Presenter: Liz Guthridge, Coach, confidante & consultant for leaders in new roles who want to hit the ground running & excel
Traditional approaches to change management are losing their effectiveness in today’s change weary organizations. Fearful, frazzled and fatigued employees don’t want to pay attention to change experts—or any other experts for that matter. Instead, employees prefer listening to and watching their peers, and adopting actions that work.
To improve their effectiveness and accelerate change throughout their organizations, change management professionals need to be more and do less. Rather than act as authorities, they need to position themselves as peers serving as trusted advisors. This is change through connections, collaboration, and communication, not coercion.

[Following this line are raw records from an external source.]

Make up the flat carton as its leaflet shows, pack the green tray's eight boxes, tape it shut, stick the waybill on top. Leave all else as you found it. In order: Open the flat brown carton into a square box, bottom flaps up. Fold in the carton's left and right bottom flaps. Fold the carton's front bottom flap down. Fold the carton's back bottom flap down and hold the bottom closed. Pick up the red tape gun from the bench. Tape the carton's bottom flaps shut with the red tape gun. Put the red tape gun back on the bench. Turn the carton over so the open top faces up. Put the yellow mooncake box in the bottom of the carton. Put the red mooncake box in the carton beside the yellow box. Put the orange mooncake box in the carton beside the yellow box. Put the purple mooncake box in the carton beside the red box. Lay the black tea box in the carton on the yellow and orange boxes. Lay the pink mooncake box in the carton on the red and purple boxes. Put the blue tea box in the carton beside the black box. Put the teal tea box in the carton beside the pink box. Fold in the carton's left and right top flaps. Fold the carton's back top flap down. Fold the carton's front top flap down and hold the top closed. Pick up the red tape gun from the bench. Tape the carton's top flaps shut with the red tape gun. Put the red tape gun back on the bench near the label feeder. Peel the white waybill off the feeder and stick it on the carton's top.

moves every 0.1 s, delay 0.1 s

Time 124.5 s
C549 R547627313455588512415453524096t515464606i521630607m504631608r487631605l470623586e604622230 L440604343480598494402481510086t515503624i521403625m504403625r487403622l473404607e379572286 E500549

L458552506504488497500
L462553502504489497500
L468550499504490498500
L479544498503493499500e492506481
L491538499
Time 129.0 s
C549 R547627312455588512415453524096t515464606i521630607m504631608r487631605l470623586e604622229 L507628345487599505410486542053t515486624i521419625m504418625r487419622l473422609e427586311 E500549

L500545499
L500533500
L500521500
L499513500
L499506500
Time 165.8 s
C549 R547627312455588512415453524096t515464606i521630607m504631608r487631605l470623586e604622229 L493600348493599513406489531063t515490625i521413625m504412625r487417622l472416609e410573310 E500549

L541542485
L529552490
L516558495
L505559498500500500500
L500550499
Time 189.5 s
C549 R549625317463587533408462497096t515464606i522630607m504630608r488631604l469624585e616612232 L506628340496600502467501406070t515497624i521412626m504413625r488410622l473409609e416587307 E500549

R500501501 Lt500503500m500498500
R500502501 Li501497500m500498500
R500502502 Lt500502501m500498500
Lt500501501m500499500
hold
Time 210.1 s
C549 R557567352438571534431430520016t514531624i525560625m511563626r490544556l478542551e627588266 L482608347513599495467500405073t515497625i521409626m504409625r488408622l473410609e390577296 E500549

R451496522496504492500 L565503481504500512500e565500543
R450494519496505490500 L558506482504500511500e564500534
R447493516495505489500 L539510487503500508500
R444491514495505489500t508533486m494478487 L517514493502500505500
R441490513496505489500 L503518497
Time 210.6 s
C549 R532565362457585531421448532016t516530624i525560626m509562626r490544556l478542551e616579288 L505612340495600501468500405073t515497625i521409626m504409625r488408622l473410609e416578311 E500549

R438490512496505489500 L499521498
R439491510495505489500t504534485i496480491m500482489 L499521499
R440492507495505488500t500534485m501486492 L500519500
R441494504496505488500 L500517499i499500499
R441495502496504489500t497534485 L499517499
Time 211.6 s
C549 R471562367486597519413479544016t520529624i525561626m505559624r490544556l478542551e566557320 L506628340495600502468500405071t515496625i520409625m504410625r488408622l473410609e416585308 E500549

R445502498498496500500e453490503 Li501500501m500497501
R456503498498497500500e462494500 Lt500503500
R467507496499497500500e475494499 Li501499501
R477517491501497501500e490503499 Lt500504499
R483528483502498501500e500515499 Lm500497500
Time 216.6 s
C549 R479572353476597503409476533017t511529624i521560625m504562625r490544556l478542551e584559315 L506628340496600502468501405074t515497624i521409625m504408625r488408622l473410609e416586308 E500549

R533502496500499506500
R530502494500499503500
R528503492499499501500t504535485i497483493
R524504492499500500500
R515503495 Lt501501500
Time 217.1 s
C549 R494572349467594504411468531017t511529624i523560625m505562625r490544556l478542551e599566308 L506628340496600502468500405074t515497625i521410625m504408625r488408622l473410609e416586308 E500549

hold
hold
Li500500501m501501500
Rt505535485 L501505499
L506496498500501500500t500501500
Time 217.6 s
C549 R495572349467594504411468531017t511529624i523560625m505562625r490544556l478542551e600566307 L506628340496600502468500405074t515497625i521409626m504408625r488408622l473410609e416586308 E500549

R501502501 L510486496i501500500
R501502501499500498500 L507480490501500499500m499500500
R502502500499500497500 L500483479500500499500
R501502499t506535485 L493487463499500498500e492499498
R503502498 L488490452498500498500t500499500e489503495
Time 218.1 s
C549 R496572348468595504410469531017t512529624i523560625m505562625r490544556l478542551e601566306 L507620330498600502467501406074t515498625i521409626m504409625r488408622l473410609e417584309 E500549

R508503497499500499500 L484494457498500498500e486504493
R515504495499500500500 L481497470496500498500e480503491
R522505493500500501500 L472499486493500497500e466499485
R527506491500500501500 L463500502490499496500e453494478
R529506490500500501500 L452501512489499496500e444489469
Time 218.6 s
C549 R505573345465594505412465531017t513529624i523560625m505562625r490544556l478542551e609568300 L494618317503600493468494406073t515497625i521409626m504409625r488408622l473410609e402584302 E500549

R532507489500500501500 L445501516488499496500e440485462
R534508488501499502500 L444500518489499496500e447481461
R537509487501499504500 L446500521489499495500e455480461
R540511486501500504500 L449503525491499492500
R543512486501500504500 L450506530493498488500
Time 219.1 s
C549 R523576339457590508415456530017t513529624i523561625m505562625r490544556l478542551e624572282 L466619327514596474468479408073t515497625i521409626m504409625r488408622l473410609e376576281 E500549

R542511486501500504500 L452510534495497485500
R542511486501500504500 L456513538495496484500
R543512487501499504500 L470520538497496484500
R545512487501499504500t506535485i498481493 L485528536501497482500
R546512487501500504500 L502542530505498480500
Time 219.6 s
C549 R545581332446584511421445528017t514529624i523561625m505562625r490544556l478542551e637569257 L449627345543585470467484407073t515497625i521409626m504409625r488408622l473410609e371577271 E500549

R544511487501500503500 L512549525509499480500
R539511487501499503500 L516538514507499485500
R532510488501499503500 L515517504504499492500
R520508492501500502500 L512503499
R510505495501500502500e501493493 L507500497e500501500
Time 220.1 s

In this webinar, Liz Guthridge will explain how changes in technology, demographics, and global economics plus advancements in neuroscience are influencing how individuals are reacting to organizational change. Based on her extensive experiences with Fortune 1000 companies as well as nonprofit organizations that count on an army of volunteers, she will describe how organization leaders need to adapt their change techniques to be more relevant and effective in today’s times. By viewing yourself as a coach, curator, and educator, you can increase your impact as a change leader.
•How to connect with colleagues and put yourself in their shoes to be a more effective change coach and educator.
•How to replace complicated change methodologies with simple memorable processes that resonate with people. For example, learn how to use this 4-step message planning tool: What?, So what?, Now what?, and What next?
•How to curate instead of create to cut through clutter and build credibility
•How to position change in a more genuinely positive way to make it more brain friendly, which will accelerate adoption.
•How to leverage peers and networks to adopt change that sticks
Leaders, managers, team leaders, change agents, HR professionals, OD practitioners, and training & development staff.